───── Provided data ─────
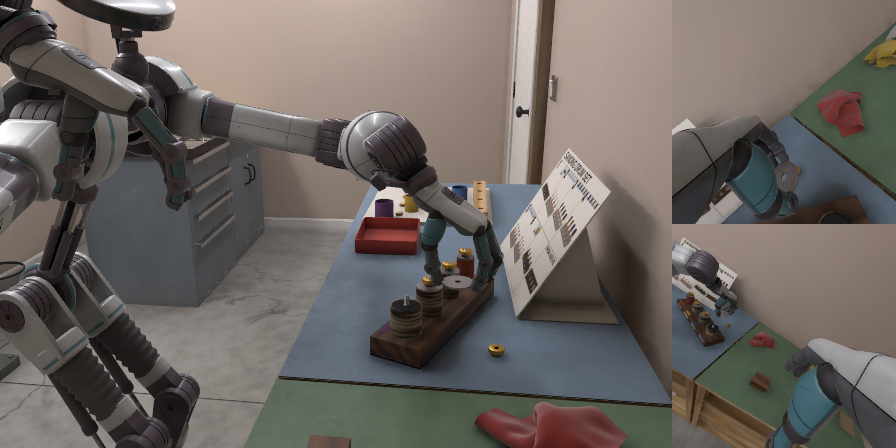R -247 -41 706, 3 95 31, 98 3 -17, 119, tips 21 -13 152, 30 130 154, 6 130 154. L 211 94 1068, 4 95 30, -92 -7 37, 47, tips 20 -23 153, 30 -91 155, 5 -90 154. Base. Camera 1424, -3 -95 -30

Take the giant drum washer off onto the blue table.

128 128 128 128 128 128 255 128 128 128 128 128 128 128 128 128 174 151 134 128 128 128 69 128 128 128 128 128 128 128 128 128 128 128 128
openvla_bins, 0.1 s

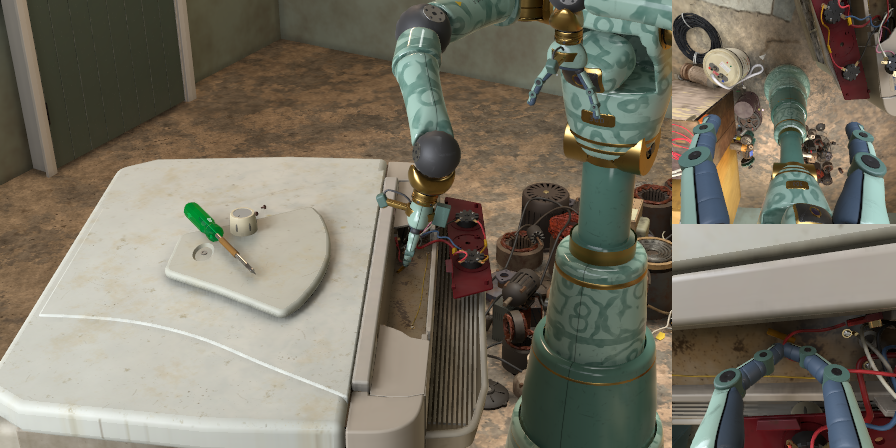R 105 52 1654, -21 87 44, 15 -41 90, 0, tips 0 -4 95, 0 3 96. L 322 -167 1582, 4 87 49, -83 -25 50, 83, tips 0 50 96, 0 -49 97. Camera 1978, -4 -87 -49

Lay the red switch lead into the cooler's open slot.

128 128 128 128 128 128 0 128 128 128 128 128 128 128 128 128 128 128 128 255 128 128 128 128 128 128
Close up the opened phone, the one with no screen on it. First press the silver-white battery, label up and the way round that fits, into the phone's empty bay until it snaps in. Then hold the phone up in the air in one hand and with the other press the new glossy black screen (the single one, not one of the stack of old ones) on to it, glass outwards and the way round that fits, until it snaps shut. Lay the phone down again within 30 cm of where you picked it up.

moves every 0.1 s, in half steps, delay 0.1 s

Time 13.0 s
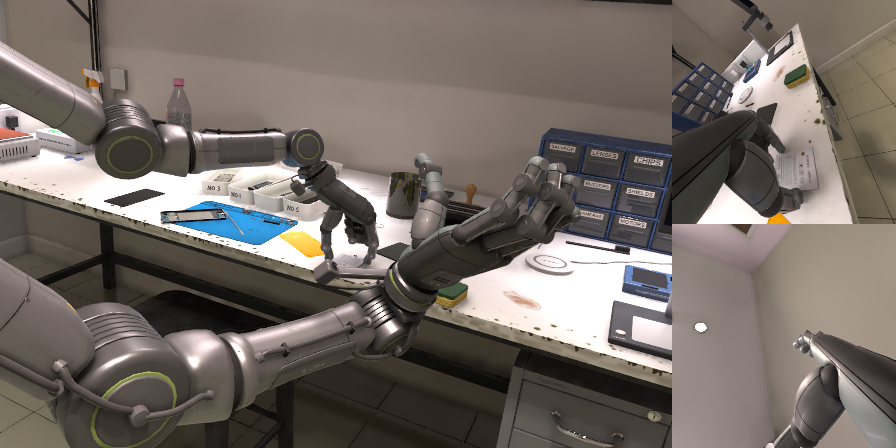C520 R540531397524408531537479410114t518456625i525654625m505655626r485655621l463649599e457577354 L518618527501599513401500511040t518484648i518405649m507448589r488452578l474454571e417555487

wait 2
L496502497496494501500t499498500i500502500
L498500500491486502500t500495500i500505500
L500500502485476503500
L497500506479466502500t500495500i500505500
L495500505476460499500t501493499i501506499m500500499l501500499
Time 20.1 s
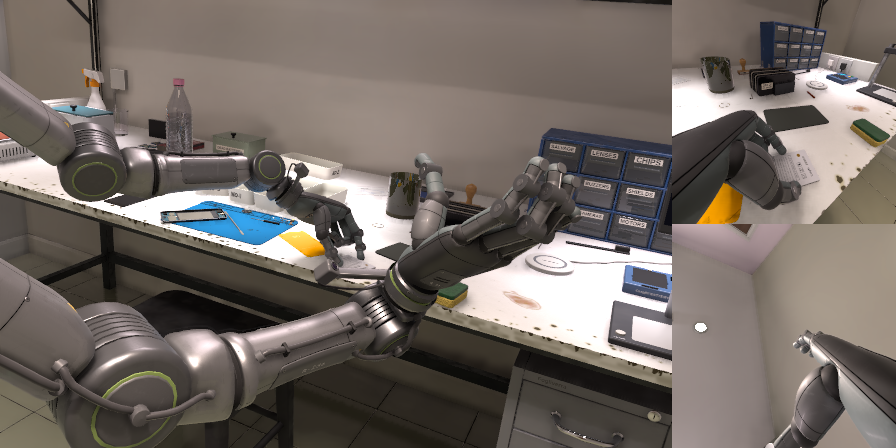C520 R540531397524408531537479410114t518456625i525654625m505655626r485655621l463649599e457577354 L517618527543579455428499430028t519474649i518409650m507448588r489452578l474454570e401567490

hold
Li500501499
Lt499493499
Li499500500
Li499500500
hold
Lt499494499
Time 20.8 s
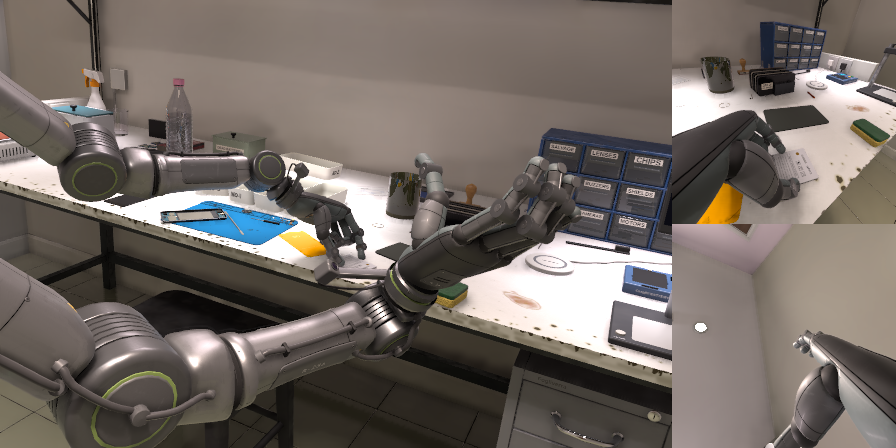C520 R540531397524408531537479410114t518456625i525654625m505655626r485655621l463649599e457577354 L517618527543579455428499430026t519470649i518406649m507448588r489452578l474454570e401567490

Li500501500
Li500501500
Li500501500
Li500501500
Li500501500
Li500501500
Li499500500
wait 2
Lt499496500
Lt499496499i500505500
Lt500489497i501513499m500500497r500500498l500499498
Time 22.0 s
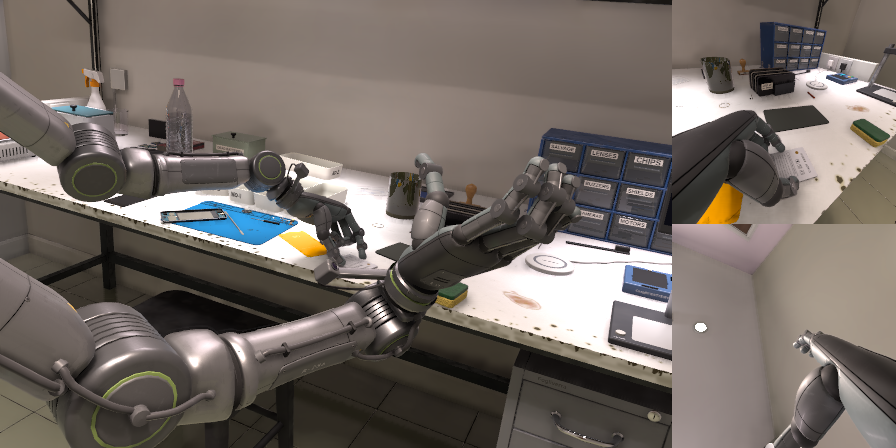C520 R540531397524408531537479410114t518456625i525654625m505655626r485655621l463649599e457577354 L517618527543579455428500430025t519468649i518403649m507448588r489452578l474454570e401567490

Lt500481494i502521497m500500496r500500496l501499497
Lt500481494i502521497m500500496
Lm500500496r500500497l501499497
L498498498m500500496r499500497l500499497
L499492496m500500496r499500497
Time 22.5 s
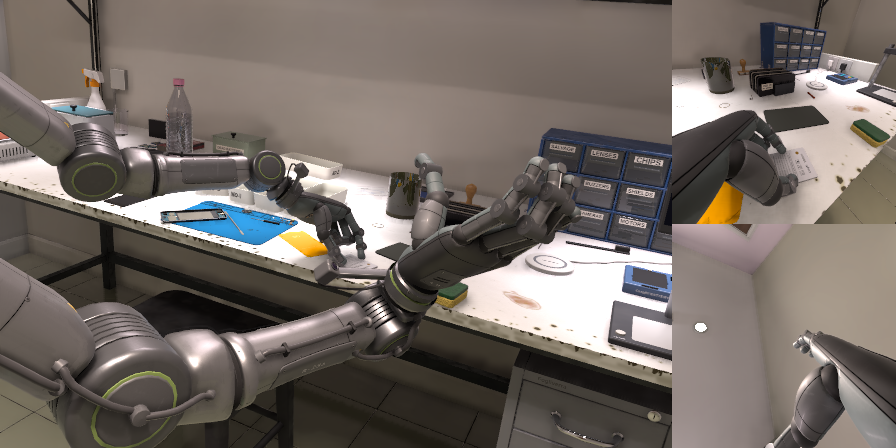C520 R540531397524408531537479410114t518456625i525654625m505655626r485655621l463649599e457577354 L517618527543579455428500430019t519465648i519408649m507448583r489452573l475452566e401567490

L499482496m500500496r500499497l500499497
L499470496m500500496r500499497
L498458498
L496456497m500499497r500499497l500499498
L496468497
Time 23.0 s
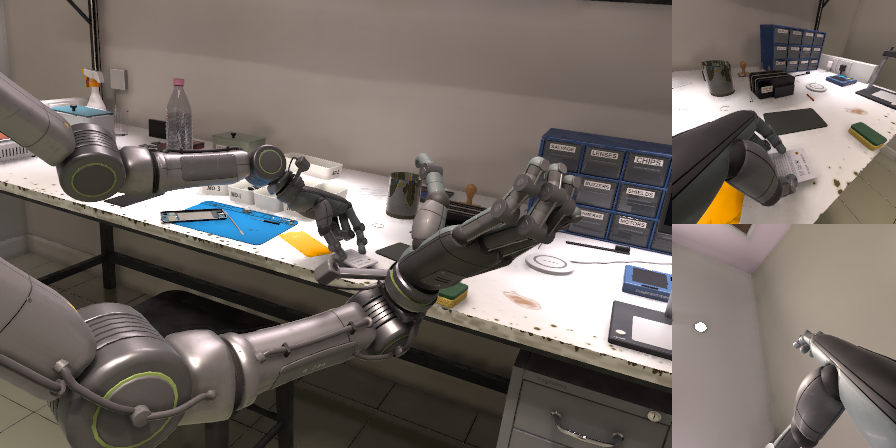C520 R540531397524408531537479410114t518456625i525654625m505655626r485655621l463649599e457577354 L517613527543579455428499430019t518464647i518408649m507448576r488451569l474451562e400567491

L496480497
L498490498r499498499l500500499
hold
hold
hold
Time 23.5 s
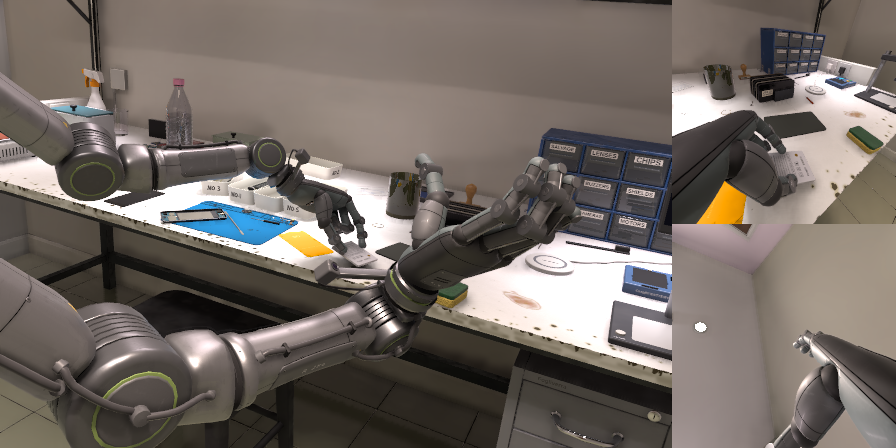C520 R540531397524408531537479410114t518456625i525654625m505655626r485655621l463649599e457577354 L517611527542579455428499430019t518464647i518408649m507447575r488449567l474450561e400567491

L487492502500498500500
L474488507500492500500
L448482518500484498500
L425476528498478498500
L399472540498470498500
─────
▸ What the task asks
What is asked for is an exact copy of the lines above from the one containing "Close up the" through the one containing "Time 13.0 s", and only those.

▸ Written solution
Close up the opened phone, the one with no screen on it. First press the silver-white battery, label up and the way round that fits, into the phone's empty bay until it snaps in. Then hold the phone up in the air in one hand and with the other press the new glossy black screen (the single one, not one of the stack of old ones) on to it, glass outwards and the way round that fits, until it snaps shut. Lay the phone down again within 30 cm of where you picked it up.

moves every 0.1 s, in half steps, delay 0.1 s

Time 13.0 s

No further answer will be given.